How to use GPUs

Navigation

How to use GPUs#

sbi supports GPU training. GPU will speed up training if you use a very large batch-size, if you use a large embedding network, or if your simulation outputs are high-dimensional. This guide shows you how to train and perform inferencce on GPU.

Main syntax#

inference = NPE(prior, device="cuda", density_estimator="maf")
density_estimator = inference.append_simulations(theta, x, data_device="cpu").train()

More explanation#

When creating the inference object, you can pass the device as an argument. This will be the device that the neural network lies on, and thus also the device that it is trained on. It is also the device that the returned density_estimator is on.

Often, you do not want to have your entire simulated data on GPU, but instead only transfer individual batches to GPU. To do this, pass .append_simulations(..., data_device="cpu").

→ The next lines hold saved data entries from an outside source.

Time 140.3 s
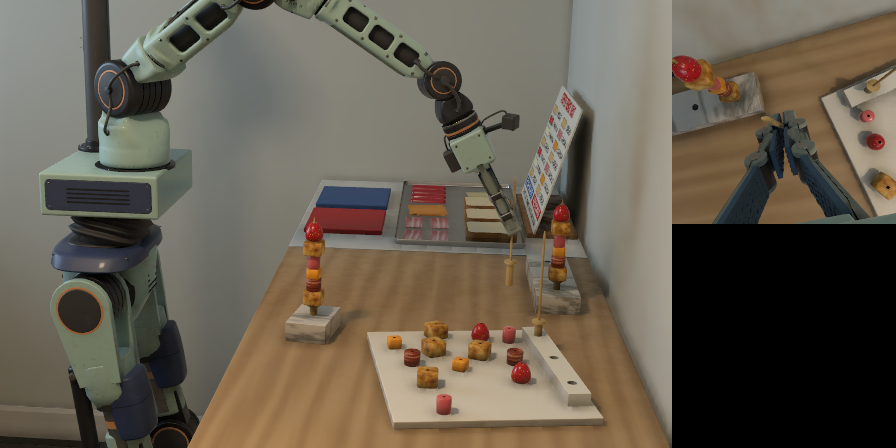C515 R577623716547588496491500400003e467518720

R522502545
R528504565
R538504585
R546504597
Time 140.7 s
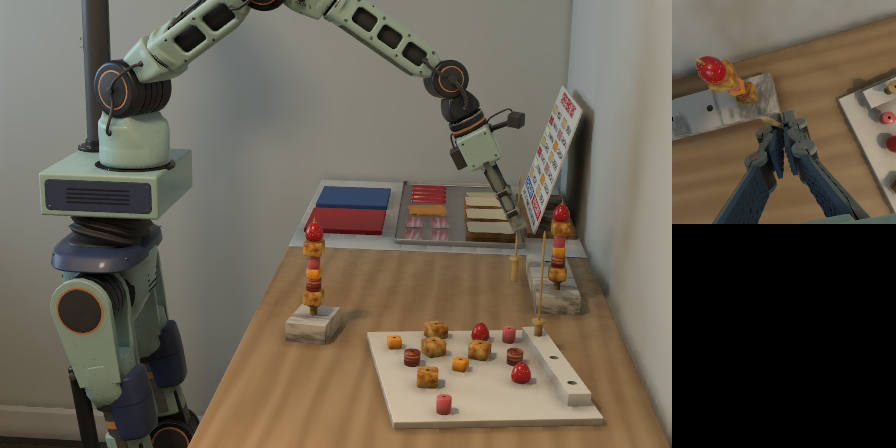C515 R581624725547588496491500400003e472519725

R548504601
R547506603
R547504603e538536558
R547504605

Note that the prior must be on the training device already, e.g., when passing device="cuda:0", make sure to pass a prior object that was created on that device, e.g.,

prior = torch.distributions.MultivariateNormal(
    loc=torch.zeros(2, device="cuda:0"),
    covariance_matrix=torch.eye(2, device="cuda:0")
)

Supported devices#

The device is set to "cpu" by default. But it can be set to anything, as long as it maps to an existing PyTorch GPU device, e.g., device="cuda" or device="cuda:2". sbi will take care of copying the net and the training data to and from the device. We also support MPS as a GPU device for GPU-accelarated training on an Apple Silicon chip, e.g., it is possible to pass device="mps".

Performance#

Whether or not you reduce your training time when training on a GPU depends on the problem at hand. We provide a couple of default density estimators for NPE, NLE and NRE, e.g., a mixture density network (density_estimator="mdn") or a Masked Autoregressive Flow (density_estimator="maf"). For these default density estimators, we do not expect a speed-up. This is because the underlying neural networks are relatively shallow and not tall, e.g., they do not have many parameters or matrix operations that benefit from being executed on the GPU.

A speed-up through training on the GPU will most likely become visible when using convolutional modules in your neural networks. E.g., when passing an embedding net for image processing like in this example.